Traditionell stand der Vatikan immer den arabischen Staaten näher als dem Judenstaat. Ein Streiflicht noch aus dem Jahr 1973 belegt das in fast drastischer Weise: Am 15. Januar empfing Paul VI. die israelische Ministerpräsidentin Golda Meir in Audienz. Im unmittelbaren Anschluss daran ließ das vatikanische Presseamt verlauten: “Was den Besuch von Frau Golda Meir beim Papst betrifft, muss beachtet werden, dass es sich nicht um eine Geste des Vorzugs oder der Exklusivität handelt. Paul VI. empfing den König Hussein von Jordanien und andere Persönlichkeiten höchsten Ranges aus der arabischen Welt und arabischen Ländern. Der Heilige Stuhl pflegt herzliche Beziehungen zu Ägypten, dem Libanon, Syrien und unterhält diplomatische Beziehungen zu Tunis, Algerien, Kuwait und dem Irak.” Zutreffend kommentiert der Rom-Fachmann Reinhard Raffalt in seinem damals erschienenen Buch “Wohin steuert der Vatikan?” diese Erklärung: “Niemals bisher war es vorgekommen, dass der Vatikan einem Regierungschef, der den apostolischen Palast noch kaum verlassen hatte, schon die ganze Phalanx seiner politischen Feinde und deren Freundschaft mit dem Heiligen Stuhl öffentlich vorhielt. Von solchem Tonfall bis zur unverhohlenen Feindseligkeit war nur noch ein Schritt.”

Der Wandel kam schließlich mit Johannes Paul II. Dass er 1986 als erster Papst überhaupt die römische Synagoge besuchte, Rabbiner Elio Toaff umarmte und gemeinsam mit ihm betete, hatte zwar nichts mit Israel zu tun, beendete aber die Sprachlosigkeit zwischen dem Vatikan und dem Judenstaat. In nur sieben Jahren arbeiteten beide Seiten einen Grundlagenvertrag aus, der 1993 in Kraft trat. Man tauschte Botschafter aus und es begann eine Zeit des Dialogs, die in der Reise von Johannes Paul II. ins Heilige Land im Jahr 2000 ihren Höhepunkt fand. Papst Benedikt XVI. folgte ihm im Mai 2009 und Papst Franziskus genau fünf Jahre später.

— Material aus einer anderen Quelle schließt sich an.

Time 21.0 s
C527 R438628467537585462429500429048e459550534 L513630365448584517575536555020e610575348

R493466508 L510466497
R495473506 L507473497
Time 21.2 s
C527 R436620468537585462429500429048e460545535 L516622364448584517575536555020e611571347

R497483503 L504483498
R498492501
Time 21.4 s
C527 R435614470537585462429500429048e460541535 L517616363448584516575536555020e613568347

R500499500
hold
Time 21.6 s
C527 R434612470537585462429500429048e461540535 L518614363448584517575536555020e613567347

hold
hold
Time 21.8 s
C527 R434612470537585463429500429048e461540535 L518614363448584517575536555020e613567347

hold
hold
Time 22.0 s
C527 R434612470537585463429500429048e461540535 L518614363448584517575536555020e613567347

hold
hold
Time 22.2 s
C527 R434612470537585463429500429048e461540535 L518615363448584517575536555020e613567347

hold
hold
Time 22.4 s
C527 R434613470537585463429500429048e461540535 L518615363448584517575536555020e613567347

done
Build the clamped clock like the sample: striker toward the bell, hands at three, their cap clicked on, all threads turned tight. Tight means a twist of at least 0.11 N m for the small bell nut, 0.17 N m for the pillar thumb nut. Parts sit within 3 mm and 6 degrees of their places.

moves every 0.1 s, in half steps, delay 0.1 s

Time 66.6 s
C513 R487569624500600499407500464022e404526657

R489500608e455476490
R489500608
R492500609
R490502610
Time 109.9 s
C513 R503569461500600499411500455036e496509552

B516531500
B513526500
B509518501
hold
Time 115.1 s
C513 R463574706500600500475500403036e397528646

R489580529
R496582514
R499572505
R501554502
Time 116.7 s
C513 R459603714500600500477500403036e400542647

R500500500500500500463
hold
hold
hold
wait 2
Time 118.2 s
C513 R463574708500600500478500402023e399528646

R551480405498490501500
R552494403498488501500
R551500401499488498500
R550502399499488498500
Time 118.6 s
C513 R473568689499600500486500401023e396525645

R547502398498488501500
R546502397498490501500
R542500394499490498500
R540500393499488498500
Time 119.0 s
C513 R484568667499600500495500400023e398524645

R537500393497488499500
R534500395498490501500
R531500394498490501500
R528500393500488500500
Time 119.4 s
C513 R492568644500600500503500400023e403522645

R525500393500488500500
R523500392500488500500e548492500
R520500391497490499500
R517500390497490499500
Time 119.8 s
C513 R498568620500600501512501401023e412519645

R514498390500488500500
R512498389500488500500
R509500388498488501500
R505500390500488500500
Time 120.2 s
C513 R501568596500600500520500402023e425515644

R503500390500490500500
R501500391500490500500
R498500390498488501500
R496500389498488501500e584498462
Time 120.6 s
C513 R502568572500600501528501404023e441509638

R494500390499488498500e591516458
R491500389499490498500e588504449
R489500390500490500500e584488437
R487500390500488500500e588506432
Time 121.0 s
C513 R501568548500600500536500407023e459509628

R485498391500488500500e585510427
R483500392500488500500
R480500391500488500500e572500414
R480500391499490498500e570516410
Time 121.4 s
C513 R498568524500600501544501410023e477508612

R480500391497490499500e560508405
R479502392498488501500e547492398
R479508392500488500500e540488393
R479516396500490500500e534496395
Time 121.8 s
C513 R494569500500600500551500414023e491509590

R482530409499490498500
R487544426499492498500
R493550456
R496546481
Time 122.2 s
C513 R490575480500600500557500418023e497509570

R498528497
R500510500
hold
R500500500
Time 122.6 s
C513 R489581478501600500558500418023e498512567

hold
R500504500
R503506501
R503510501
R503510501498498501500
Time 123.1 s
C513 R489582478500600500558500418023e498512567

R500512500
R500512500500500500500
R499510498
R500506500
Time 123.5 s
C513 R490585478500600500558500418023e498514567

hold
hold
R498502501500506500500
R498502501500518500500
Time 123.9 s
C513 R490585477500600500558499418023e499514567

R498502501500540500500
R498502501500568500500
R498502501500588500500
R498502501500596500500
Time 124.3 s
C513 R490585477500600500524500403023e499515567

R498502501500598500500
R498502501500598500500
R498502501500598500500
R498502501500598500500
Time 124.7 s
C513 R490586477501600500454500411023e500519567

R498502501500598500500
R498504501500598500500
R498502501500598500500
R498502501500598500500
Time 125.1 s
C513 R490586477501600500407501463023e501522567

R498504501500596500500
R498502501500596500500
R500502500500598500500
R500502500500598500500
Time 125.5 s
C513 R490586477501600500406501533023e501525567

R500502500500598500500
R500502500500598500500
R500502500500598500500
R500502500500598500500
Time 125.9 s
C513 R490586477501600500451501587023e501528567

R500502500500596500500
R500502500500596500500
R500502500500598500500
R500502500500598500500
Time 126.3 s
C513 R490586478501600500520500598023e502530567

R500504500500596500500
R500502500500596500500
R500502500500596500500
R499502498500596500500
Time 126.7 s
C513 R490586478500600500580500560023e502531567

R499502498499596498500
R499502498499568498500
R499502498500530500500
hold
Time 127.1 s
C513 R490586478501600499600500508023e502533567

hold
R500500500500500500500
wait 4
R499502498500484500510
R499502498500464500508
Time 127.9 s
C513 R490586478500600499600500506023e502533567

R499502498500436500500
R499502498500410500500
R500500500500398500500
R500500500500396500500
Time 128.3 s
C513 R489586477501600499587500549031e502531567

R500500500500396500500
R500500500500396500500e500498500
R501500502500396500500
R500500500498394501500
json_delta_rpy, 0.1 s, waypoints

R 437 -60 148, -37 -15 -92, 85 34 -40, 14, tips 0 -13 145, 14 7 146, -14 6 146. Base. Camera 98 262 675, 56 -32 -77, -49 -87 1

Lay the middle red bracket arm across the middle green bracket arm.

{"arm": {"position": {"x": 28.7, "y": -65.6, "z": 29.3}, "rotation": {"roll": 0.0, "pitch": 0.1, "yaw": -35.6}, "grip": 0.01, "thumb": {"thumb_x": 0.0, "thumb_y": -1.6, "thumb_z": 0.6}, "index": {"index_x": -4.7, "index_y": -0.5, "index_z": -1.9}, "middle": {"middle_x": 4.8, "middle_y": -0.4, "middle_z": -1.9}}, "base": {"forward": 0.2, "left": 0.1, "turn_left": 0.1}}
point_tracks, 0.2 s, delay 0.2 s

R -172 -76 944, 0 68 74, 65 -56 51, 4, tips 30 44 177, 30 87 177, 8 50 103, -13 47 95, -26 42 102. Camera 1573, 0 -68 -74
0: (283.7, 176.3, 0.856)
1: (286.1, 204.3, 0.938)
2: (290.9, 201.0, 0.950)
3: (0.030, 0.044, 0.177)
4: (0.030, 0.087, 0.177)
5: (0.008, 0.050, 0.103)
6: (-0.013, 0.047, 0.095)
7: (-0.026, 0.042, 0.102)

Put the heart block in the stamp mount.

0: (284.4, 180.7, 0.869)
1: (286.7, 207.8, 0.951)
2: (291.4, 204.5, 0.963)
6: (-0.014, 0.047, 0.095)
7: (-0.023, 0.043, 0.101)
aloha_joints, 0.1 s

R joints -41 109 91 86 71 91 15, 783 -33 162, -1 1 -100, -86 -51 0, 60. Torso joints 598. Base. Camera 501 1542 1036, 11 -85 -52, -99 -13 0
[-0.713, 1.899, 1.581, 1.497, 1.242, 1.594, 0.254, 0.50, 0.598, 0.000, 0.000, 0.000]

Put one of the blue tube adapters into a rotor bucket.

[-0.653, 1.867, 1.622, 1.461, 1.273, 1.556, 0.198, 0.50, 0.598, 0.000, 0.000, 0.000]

Wider die Spirale des Hasses und der Gewalt

Alle drei Päpste legten Wert darauf, dass ihre Besuche nicht als politische Mission, sondern als Pilgerfahrt zur Geburtsstätte des Christentums gedeutet wurden – mit großem Respekt für alle drei Religionen, denen Jerusalem heilig ist, und mit großem Respekt für Juden und Palästina-Araber. Als sich Papst Franziskus 2014 dem Betonring bei Bethlehem wie einer zweiten Klagemauer näherte und den Kopf an sie lehnte, war das wie eine Verneigung vor den Leiden der palästinensischen Bevölkerung, die unter der Zerschneidung und Einkesselung ihres Territoriums leidet. Aber auch für die Anerkennung Israels als Heimstatt der Juden fand Franziskus eine eindeutige Geste: Am Denkmal für Theodor Herzl legte der Papst 110 Jahre nach der Audienz Herzls bei Pius X. einen Kranz aus Blumen nieder.

Als Papst Franziskus die Präsidenten Shimon Peres und Mahmud Abbas im Juni 2014 in den Vatikan einlud, tat er das nicht, um dort Friedensverhandlungen zu führen, sondern den Frieden demütig von Gott zu erbitten. Der Papst bat beide Seiten um den Mut, die “Spirale des Hasses und der Gewalt” zu durchbrechen. Um Frieden zu schaffen, sei weit mehr Mut erforderlich als zum Kriegführen. Jetzt, da sich die “Spirale des Hasses und der Gewalt” in Nahost wieder dramatisch nach oben dreht, kommt einem die Szene von 2014 in den vatikanischen Gärten vor wie ein Film aus längst vergangener Zeit. Aber der Vatikan bleibt dabei, dass so wie den Israelis auch den Palästina-Arabern das Recht auf einen eigenen Staat nicht zu nehmen ist.